The CHSRA Board selected the first 65-mile segment to build for its high-speed rail project. I was struck by this comment from project manager Hans Van Winkle:
Van Winkle described the section as a good mix of rural and urban space that will let engineers who have never built high-speed rail develop a “learning curve” on how to proceed with the rest of the project, “to allow us to get up to speed very, very quickly,” he explained. “Nobody in the United States has built high-speed rail before … this is not a short-term project,” he said. “We’re going to be here a long time.”
This comment confirms what critics have been saying all along — that this is a project being done by amateurs.

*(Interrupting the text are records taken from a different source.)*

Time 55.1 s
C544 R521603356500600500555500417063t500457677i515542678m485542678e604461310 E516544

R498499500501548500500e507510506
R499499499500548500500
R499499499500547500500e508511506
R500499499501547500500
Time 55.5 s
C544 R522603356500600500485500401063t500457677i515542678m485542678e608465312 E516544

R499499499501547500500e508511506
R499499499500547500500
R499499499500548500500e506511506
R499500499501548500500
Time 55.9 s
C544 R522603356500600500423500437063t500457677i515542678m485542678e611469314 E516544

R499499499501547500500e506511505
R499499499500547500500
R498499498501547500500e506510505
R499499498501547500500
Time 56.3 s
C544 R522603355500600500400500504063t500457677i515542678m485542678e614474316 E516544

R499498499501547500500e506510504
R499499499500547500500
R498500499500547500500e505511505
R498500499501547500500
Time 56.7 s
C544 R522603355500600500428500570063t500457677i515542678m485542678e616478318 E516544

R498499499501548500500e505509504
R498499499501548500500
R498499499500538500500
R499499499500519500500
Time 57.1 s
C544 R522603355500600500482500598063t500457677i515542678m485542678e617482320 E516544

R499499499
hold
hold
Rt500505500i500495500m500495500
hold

It also contradicts a talking point from Board Member Quentin Kopp:
TREFNY: How can you make sure when you’re projecting costs and ridership, which are two of the big things in question, when you’re projecting 20 years down the line, how can you be sure that your estimate is as good as it can possibly be?

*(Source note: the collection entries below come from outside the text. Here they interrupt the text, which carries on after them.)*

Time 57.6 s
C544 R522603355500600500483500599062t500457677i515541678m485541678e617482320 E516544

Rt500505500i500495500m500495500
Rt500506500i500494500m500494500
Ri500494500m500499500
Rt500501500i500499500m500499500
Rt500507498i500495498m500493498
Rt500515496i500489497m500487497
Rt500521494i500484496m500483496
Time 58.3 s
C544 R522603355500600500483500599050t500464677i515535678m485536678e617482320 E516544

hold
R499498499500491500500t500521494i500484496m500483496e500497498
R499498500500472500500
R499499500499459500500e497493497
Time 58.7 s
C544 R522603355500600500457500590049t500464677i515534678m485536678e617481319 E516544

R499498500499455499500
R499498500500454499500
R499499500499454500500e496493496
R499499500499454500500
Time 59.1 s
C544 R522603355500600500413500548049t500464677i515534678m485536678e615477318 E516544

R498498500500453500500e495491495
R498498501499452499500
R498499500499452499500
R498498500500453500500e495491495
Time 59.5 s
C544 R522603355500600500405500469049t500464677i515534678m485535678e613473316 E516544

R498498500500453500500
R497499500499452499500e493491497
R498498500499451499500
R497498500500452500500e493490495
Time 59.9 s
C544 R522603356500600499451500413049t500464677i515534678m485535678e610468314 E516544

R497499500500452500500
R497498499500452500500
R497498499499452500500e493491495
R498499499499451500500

KOPP: By the quality of the engineers and the cost experts and the ridership experts who supply the data for those estimates. You get the best possible firms and the best possible people that you can. I’m satisfied that the High-Speed Rail Authority has obtained the services of the best experts in terms of ridership forecasts and in terms of construction costs and engineering and design costs.
Well, I guess that it could be taken in political terms, i.e. letting the agency know exactly how to deal with local opposition…
Damn it, I give up. It’s indefensible.